A file that is 9 x 1024 x 1024 + 1 = 9437185 byte large is not selected because that's rounded up to 10MiB so not < 10.

For files that are strictly smaller that 10MB (1 megabyte is 1,000,000 bytes, not to be confused with 1 mebibyte == 1,048,576 bytes), so sizes 0 to 9,999,999, use:

find . -size -10000000c

For files strictly smaller than 10MiB, so sizes from 0 to 10485759:

find . -size -10485760c

Now, to get the directories containing one and only one of those files, on a GNU system, you can do:

LC_ALL=C find . -name '*.mp4'  -type f -size -10000000c -printf '%h\0' |
  LC_ALL=C sort -z |
  LC_ALL=C uniq -zu |
  tr '\0' '\n'

Where

find prints the head (dirname) of those files, NUL delimited (note the LC_ALL=C to report all filenames ending in .mp4 even those whose name is otherwise not valid text in the current locale).
sort sorts them for uniq (again, with LC_ALL=C to avoid problems with filenames that are not valid text in the locale, and other problems with characters with not completely defined order).
uniq -zu reports only the unique ones.

The list of files is passed between those NUL delimited as NUL is the only character that cannot occur in a file path.
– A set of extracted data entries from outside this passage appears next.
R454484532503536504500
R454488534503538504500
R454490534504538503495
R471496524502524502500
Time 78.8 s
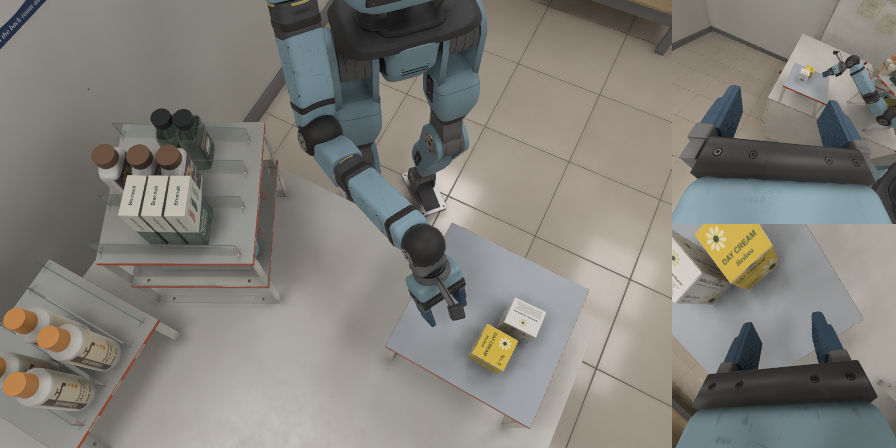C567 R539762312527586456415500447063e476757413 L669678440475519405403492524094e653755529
We only convert those NULs to newline in the end with tr for human consumption.

With zsh, you could also do:

print -rC1 -- **/*(NFe['()(( $# == 1 )) $REPLY/*.mp4(N.L-10000000Y2)'])

Where:

print -rC1 -- prints its arguments raw on 1 Column
**/ is any number of subdirectories.
*(NF...) is any filename (excluding hidden ones) but further qualified by those N, F, e... glob qualifiers.
N: enables nullglob for that glob so that it expands to nothing instead of returning an error if there's no match.
F: selects Full directories (directories with at least one entry other than . and ..).
e[code]: selects files for which the code is successful.
() {body} arguments is an anonymous functions taking a number of arguments.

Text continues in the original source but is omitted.